Last Sunday evening Father Satish Joseph, the pony-tailed pastor of Immaculate Conception Church on Smithville Road, spoke to his congregation about Saturday’s much-debated Ku Klux Klan rally on Courthouse Square and how people could respond.
He said “nothing works better against hate than love. Love like Jesus loved.”
He gave three examples, one of which was “love somebody of another religion, another culture, another race, another ethnicity or sexual orientation in a way you have not done before. Get to know more about them.”
And, at first glance, Jane and Bruce couldn’t seem to be more different.
She is an 87-year-old former Oakwood High School English teacher, a mother of two, grandmother of four and now a great grandmother, as well.
She lives in Centerville, but was born and raised in LaFollette, Tennessee and still has the honey-dipped accent and Southern charm that comes with it, right down to offering me a pimento cheese sandwich – the pate of the South, some say – when we finished talking at her home.
Bruce, who just turned 20, recently finished a roller-coaster freshman year as a soccer player and student at Wilmington College.
He, too, has a faint accent though its roots are more far flung. His family fled the civil war in South Sudan that caused some 2.5 million to die from war, famine and disease and displaced another four million people.

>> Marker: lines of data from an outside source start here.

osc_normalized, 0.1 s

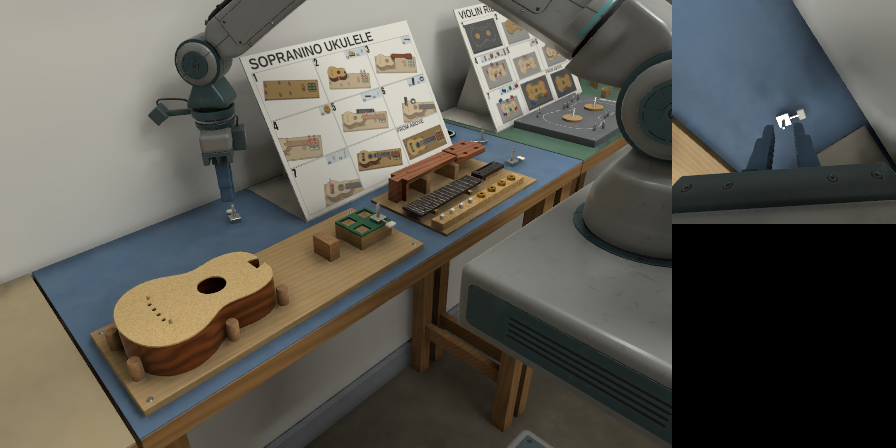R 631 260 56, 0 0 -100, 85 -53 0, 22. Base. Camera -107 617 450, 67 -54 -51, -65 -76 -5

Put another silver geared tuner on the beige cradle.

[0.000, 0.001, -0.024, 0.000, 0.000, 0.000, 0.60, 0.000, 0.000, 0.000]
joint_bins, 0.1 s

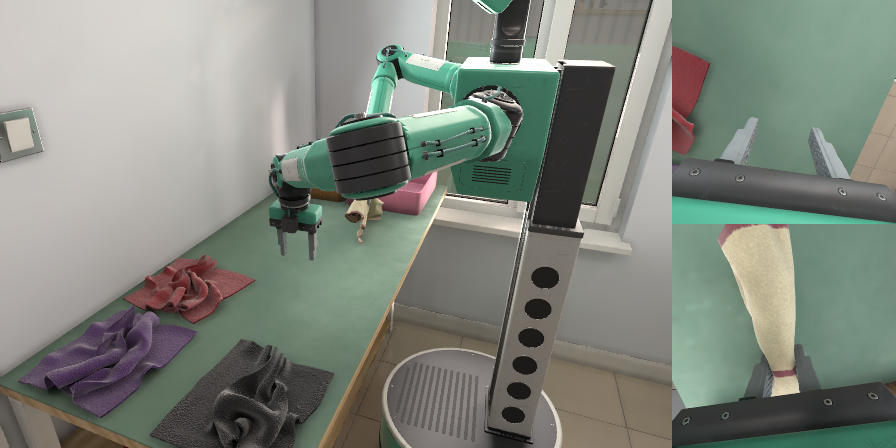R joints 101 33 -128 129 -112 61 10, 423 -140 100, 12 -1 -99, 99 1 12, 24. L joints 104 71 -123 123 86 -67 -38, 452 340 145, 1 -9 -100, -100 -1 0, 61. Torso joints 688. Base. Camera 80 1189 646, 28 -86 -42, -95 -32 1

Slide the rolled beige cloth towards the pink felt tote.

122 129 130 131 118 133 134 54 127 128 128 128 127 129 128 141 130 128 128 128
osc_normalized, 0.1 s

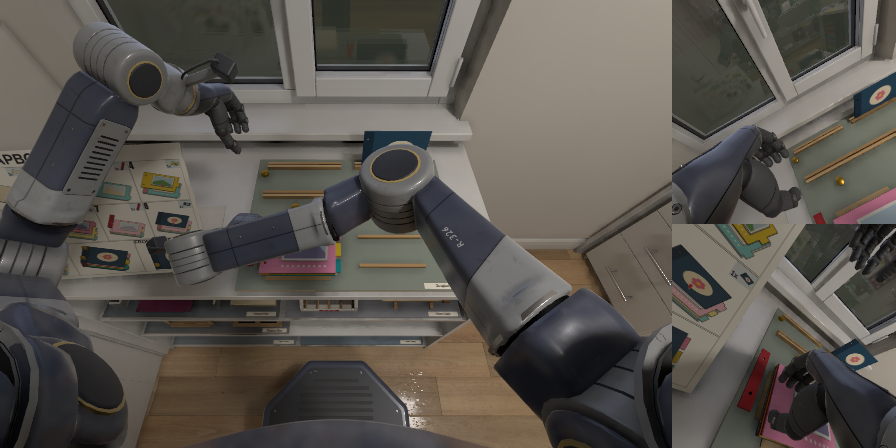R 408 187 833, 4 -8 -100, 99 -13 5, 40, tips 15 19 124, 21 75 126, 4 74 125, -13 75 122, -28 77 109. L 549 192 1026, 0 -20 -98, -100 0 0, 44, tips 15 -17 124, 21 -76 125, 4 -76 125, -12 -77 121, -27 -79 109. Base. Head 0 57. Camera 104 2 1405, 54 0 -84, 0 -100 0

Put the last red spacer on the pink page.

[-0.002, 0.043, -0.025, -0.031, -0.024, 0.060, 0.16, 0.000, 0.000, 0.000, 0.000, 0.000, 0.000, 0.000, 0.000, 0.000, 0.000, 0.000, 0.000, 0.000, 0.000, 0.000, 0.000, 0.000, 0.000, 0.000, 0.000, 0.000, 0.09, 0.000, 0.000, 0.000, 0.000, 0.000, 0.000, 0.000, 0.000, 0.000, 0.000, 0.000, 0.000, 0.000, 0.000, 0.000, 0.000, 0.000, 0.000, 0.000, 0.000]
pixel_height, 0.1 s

After fleeing by foot, boat and plane though three countries, his family ended up in Ghana where he was born and then lived 11 years in sparse conditions at the remote Krisan Refugee Camp. The family finally was brought to Dayton through the Catholic Social Services Resettlement Program. Three years after they got here, their home burned on North Main Street.
Bruce ended up at Belmont High School, which has an extensive English as a Second Language (ESL) program. Then through the efforts of the people who believed in him the most – from his former Belmont soccer coach and continuing champion and benefactor Julie Raiff to Wilmington coach Alex Van der Sluijs, who previously coached at Chaminade Julienne – he ended up at Wilmington.

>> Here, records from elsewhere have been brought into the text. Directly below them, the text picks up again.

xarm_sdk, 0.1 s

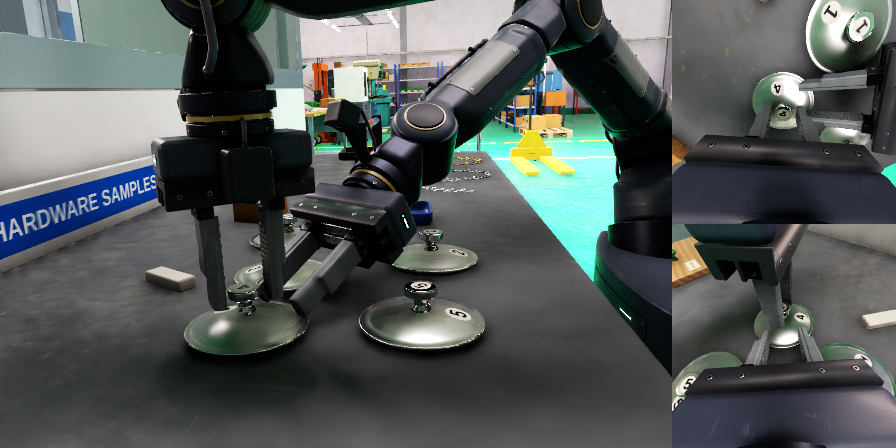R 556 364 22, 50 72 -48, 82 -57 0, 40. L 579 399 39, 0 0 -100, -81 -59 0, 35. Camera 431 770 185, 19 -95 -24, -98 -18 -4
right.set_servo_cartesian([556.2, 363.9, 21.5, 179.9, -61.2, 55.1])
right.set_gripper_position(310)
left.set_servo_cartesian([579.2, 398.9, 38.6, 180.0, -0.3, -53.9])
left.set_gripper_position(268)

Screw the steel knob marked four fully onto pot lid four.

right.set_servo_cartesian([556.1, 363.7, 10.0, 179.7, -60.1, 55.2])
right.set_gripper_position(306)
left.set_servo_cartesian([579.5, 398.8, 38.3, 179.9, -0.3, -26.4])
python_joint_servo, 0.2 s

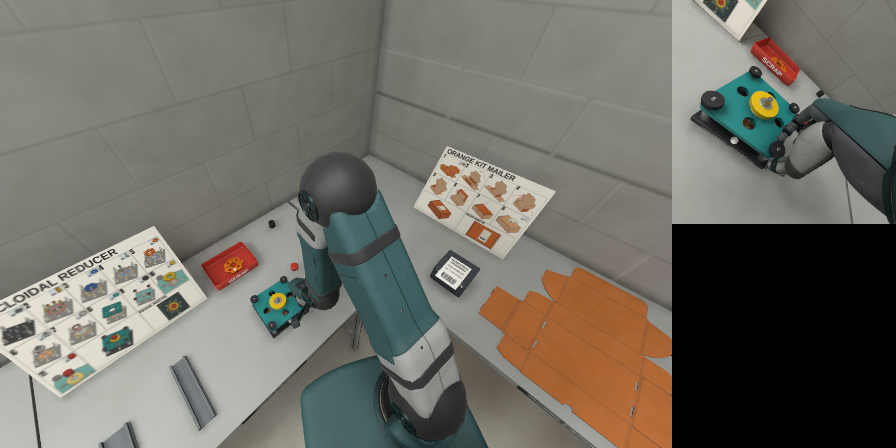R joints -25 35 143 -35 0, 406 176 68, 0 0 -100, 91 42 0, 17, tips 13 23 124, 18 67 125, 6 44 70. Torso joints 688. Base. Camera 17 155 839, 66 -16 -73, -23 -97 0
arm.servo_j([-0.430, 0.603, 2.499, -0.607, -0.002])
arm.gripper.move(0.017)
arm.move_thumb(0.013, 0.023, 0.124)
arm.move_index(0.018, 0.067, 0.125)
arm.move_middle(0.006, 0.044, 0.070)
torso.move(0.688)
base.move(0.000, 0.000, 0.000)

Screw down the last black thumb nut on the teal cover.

Both he and Jane have known some hardships in their lives.
She said she grew up in a family that “didn’t have much money” and later her backbone certainly was tested when her husband left her with two young children to raise on her own.
All of that has given her an appreciation for some of Bruce’s struggles, which she learned about when I wrote a story on him last fall.

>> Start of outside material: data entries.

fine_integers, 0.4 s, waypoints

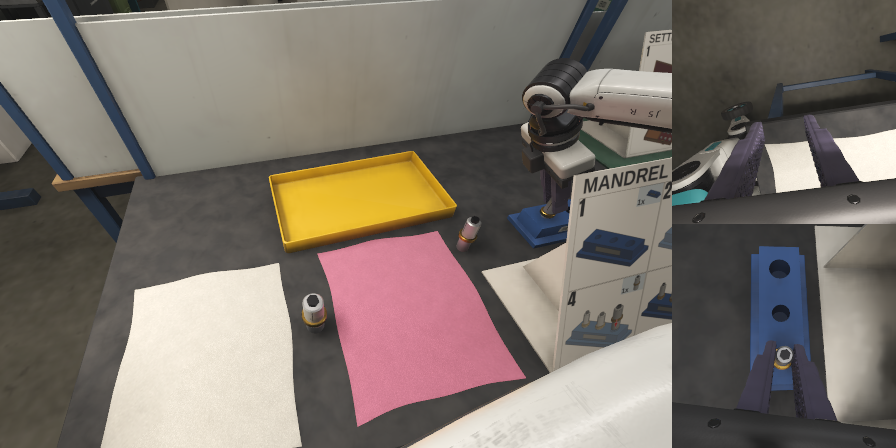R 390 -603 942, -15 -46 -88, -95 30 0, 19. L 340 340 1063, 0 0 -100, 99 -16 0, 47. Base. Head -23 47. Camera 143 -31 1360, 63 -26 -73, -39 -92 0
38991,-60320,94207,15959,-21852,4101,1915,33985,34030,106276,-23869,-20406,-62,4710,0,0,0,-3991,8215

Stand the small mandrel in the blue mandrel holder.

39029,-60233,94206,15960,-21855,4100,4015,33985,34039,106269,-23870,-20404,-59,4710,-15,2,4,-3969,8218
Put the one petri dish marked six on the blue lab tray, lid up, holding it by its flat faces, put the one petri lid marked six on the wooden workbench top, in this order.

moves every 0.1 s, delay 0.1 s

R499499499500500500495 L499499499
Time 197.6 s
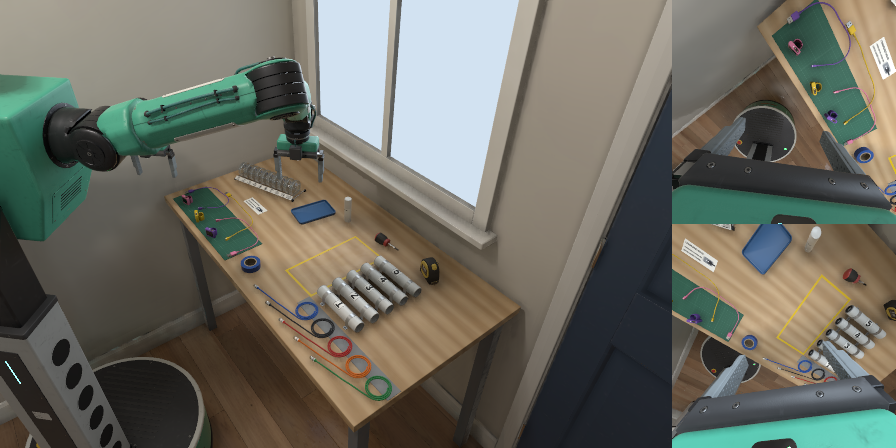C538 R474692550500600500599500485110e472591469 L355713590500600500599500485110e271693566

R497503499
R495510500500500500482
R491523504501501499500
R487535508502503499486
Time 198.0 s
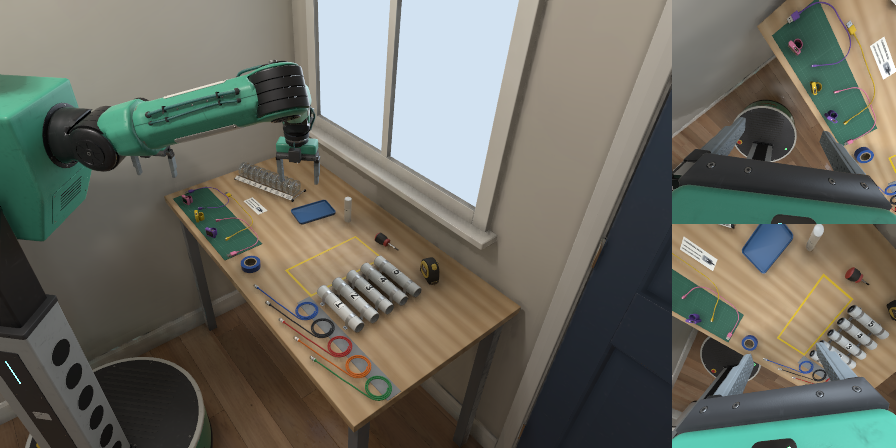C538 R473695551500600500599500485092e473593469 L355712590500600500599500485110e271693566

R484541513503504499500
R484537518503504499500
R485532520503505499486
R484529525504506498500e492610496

Soon after that she sent me a card with a check in it that she wanted Bruce to put toward his educational expenses.
Since I no longer work out of the Dayton Daily News office – instead mostly writing from home – I don’t have a mail box there anymore and rarely check in. Anything that comes there for me is forwarded.
But somehow Jane’s card inadvertently got put in an unused mailbox at the office and I didn’t discover it until months later.
When I found it I was embarrassed that I’d be passing the money and well-wishes on so late.
But it turned out to be perfect timing.
‘It’s good to have something to give away’
When her brother, Joe, heard she was being interviewed by a sports writer, he was a bit incredulous she said.
He wondered what on earth she would have to say about sports.
As Jane admitted with a laugh: “I don’t have an athletic bone in my body.”
That point was underscored many years ago when her daughter Carey – then just eight and adopted as is her older brother, Brad – already was showing an athletic talent that later would put her on the Centerville varsity soccer team as a freshman.
“One day she says, ‘Mom, I’m so glad I’m adopted,’” Jane said with a chuckle. “I said, ‘Well Honey, I’m glad you feel that way.’
“And she said, ‘Well, if I’d been born to you, I wouldn’t be able to do anything!’…That was just priceless.”
More recently Carey – now with a family and a career of her own – has had another take on her, Jane said:
“She told me recently, ‘You’re my role model when it comes to money. I saw what you did with very little. You made a distinction between what we wanted and what we had to have.’”
Jane learned some of that growing up in LaFollette.
Her own mother had dropped out of high school to take care of her five siblings after their mother died. She then went back to school at age 23 to get her high school diploma and that love of education was passed on to her daughter.
Jane’s dad was an avid reader and that too influenced her when she went to Peabody College in Nashville and became a teacher.
She returned home to teach but ended up doing it for free when the county ran out of money. That made her especially receptive when her college roommate told her about a job as a head resident in a freshman dorm at Miami University. She worked there until she met her husband and they moved to Dayton.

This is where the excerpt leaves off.